The eighth generation of consoles was dominated primarily by the PlayStation 4 and Nintendo Switch. Microsoft's Xbox One console faced criticism for not having as many "compelling" exclusives, with critics citing Microsoft's weaker array of first-party studios as a factor. Microsoft has also increasingly preferred dual releases on Microsoft Windows and Xbox One over full Xbox console exclusivity, and deals for console ports of existing PC games to be timed exclusives to Xbox One. In addition, the company has focused on other distinguishing features of its ecosystem, including an emphasis on backward compatibility and its Xbox Game Pass subscription service. In the late-2019s and early-2020s, Microsoft made multiple major studio acquisitions to bolster its first-party development, including most prominently ZeniMax Media—parent company of Bethesda Softworks and Id Software. Microsoft stated that it would honor the multi-platform releases and exclusivity contracts for games already in development (such as Bethesda-published Ghostwire: Tokyo and Deathloop, which were console exclusives for PlayStation 5), but that future games would be "first and better" on Xbox.
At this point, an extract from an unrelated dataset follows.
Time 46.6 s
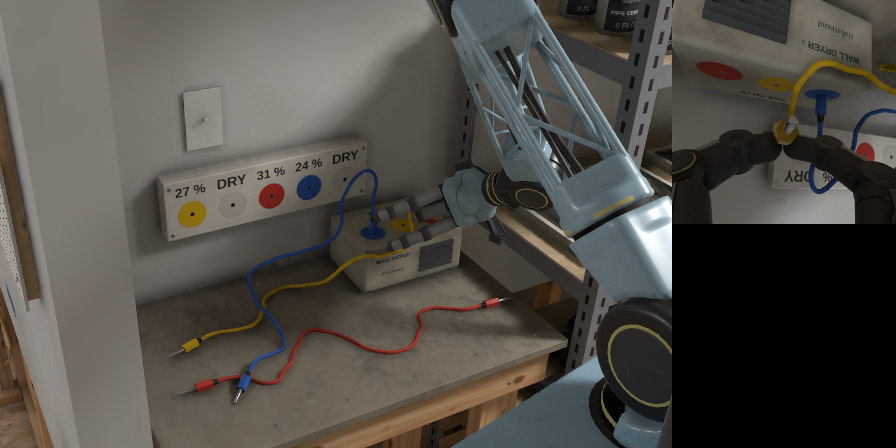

After Microsoft's January 2022 announcement of its intent to acquire Activision Blizzard, Microsoft Gaming CEO Phil Spencer, by contrast, stated that it would continue to "support" communities for its games on other platforms. Sony warned that it "expect[s]" Microsoft to "abide by contractual agreements and continue to ensure Activision games are multiplatform." In August 2022, as part of a Brazilian antitrust filing tied to the purchase, Microsoft accused Sony of allegedly paying publishers to not place their games on subscription services. In response to these concerns, Microsoft signed 10-year commitments with both Sony and Nintendo to continue developing Call of Duty titles for their platforms. To quell antitrust concerns that the Activision Blizzard purchase would unduly bolster the Xbox Cloud Gaming service, Microsoft reached long-term agreements to license Activision Blizzard titles to competing cloud gaming services such as GeForce Now and Ubisoft+.